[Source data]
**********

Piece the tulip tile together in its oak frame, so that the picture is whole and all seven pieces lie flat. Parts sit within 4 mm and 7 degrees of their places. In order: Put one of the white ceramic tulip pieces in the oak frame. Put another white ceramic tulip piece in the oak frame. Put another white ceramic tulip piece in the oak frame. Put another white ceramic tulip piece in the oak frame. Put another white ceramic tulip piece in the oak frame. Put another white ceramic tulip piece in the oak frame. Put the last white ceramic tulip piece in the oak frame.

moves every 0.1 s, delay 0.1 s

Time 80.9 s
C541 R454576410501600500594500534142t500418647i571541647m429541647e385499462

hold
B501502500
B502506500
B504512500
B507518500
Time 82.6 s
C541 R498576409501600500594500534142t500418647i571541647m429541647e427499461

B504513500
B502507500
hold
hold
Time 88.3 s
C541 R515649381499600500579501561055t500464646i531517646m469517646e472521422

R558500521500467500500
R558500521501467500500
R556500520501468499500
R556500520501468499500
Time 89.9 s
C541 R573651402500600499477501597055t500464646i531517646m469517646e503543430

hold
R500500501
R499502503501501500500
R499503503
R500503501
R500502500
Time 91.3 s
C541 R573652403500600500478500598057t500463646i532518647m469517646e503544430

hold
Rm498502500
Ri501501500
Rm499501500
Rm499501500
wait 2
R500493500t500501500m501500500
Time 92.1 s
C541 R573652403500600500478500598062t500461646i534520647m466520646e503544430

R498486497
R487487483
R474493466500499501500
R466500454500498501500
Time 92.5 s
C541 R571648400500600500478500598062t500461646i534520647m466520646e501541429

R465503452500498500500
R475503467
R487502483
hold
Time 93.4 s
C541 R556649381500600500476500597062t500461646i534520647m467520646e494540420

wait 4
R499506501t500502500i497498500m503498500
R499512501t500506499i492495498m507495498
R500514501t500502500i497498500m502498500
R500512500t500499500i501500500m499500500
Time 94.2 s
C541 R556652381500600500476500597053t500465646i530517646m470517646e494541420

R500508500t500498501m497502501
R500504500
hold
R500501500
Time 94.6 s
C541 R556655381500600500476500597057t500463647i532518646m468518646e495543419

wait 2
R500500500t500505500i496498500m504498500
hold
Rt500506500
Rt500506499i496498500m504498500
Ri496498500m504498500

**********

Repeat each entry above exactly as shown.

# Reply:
Piece the tulip tile together in its oak frame, so that the picture is whole and all seven pieces lie flat. Parts sit within 4 mm and 7 degrees of their places. In order: Put one of the white ceramic tulip pieces in the oak frame. Put another white ceramic tulip piece in the oak frame. Put another white ceramic tulip piece in the oak frame. Put another white ceramic tulip piece in the oak frame. Put another white ceramic tulip piece in the oak frame. Put another white ceramic tulip piece in the oak frame. Put the last white ceramic tulip piece in the oak frame.

moves every 0.1 s, delay 0.1 s

Time 80.9 s
C541 R454576410501600500594500534142t500418647i571541647m429541647e385499462

hold
B501502500
B502506500
B504512500
B507518500
Time 82.6 s
C541 R498576409501600500594500534142t500418647i571541647m429541647e427499461

B504513500
B502507500
hold
hold
Time 88.3 s
C541 R515649381499600500579501561055t500464646i531517646m469517646e472521422

R558500521500467500500
R558500521501467500500
R556500520501468499500
R556500520501468499500
Time 89.9 s
C541 R573651402500600499477501597055t500464646i531517646m469517646e503543430

hold
R500500501
R499502503501501500500
R499503503
R500503501
R500502500
Time 91.3 s
C541 R573652403500600500478500598057t500463646i532518647m469517646e503544430

hold
Rm498502500
Ri501501500
Rm499501500
Rm499501500
wait 2
R500493500t500501500m501500500
Time 92.1 s
C541 R573652403500600500478500598062t500461646i534520647m466520646e503544430

R498486497
R487487483
R474493466500499501500
R466500454500498501500
Time 92.5 s
C541 R571648400500600500478500598062t500461646i534520647m466520646e501541429

R465503452500498500500
R475503467
R487502483
hold
Time 93.4 s
C541 R556649381500600500476500597062t500461646i534520647m467520646e494540420

wait 4
R499506501t500502500i497498500m503498500
R499512501t500506499i492495498m507495498
R500514501t500502500i497498500m502498500
R500512500t500499500i501500500m499500500
Time 94.2 s
C541 R556652381500600500476500597053t500465646i530517646m470517646e494541420

R500508500t500498501m497502501
R500504500
hold
R500501500
Time 94.6 s
C541 R556655381500600500476500597057t500463647i532518646m468518646e495543419

wait 2
R500500500t500505500i496498500m504498500
hold
Rt500506500
Rt500506499i496498500m504498500
Ri496498500m504498500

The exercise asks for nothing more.